Now flooding is occurring at St. Joseph, Missouri, with waters there forecast to crest more than two feet (0.6 meters) above major flood stage on Friday, and reach near-record levels at Atchison, Kansas, on Saturday. The Missouri River and its tributaries escaped its banks last week after a major storm dumped heavy rain on melting snows.
While crops haven’t yet been planted in the region, the record flooding has impacted livestock, transportation — including disrupting railways used to deliver ethanol to Texas refineries — and people’s homes. And more is on the way for the U.S., according to Mary Erickson, deputy director of the National Weather Service.
This could be “a preview to what we expect through the rest of the spring,” Erickson said in a call with reporters Thursday. “The stage is set for record flooding from now through May.”
More than 200 million people and two-thirds of the 48 contiguous states are at risk for flooding in their communities, said Edward Clark, director of the U.S. National Water Center in Tuscaloosa, Alabama.

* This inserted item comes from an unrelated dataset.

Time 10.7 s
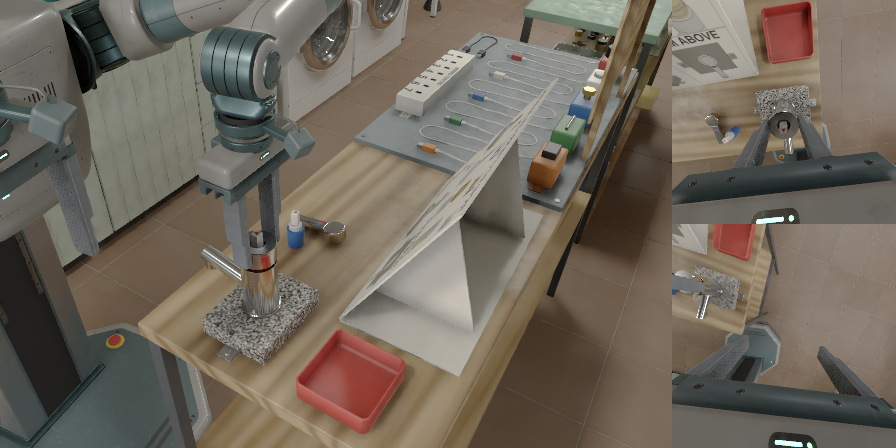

At least 13 million people could face major flooding, he said.
Inundated Cities
Many of the cities along the banks of the Missouri River have already been inundated, with 30 flood records being set in Nebraska, Iowa and South Dakota, according to Kevin Low, a hydrologist with the Missouri Basin River Forecast Center in Pleasant Hill.
Emergencies have been declared across 80 percent of Nebraska, with Governor Pete Ricketts calling it the largest widespread disaster the state has faced. On Thursday, Flint Hills Resources said it’s adjusting gasoline production to make up for the loss of ethanol after Upper Midwest flooding closed railways used to ship the biofuel to Texas.

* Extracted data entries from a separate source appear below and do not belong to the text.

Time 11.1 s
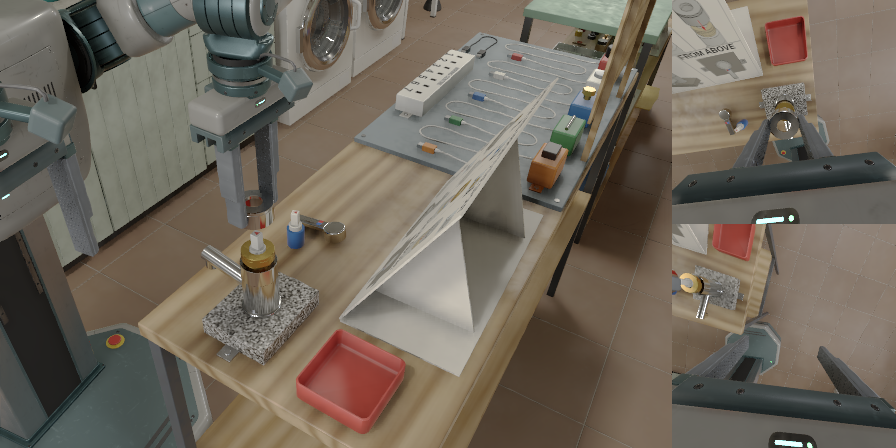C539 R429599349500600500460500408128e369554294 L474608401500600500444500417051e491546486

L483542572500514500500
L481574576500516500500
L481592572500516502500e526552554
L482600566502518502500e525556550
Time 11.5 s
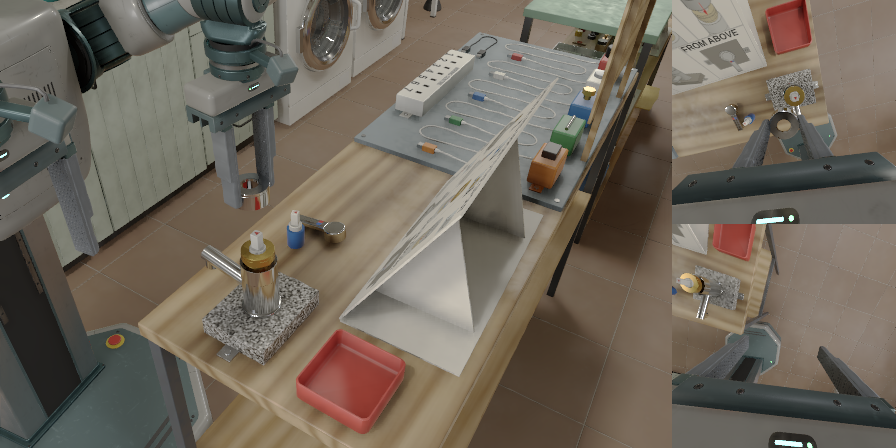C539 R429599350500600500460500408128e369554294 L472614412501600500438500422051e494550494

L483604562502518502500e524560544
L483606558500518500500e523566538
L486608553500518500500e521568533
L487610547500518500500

Even as the flood waters on the Missouri recede in the next week, it doesn’t erase the peril for the region because there is still a lot of snow that has to melt, and more rain could cause the water to rise again. In addition, several other smaller rivers, including the Big Sioux and James River, are at high risk for the next month.
“Over the past week we have already experienced historic flooding,” Low said. “The whole stretch remains vulnerable to moderate flooding for the remainder of the spring and early summer.”
The agricultural impact on the spring flooding could be muted if the weather turns dryer later this spring, said Brad Rippey, a U.S. Department of Agriculture meteorologist.
“Certainly we do have some cards stacked against us across roughly the western half of the corn belt right now due to excessive soil moisture,” he said. “But I do want to caution it is only late March.”
The U.S. had its third-wettest year on record in 2018, leaving ground saturated, according to the U.S. National Centers for Environmental Information. That was followed by the wettest winter on record in the 48 contiguous states.
Parts of the upper Mississippi and Red River in North Dakota and Minnesota have received triple the amount of normal rain and snow this season, Erickson said. This has primed conditions for flooding this year, said Jon Gottschalk, a meteorologist with the Climate Prediction Center in College Park, Maryland.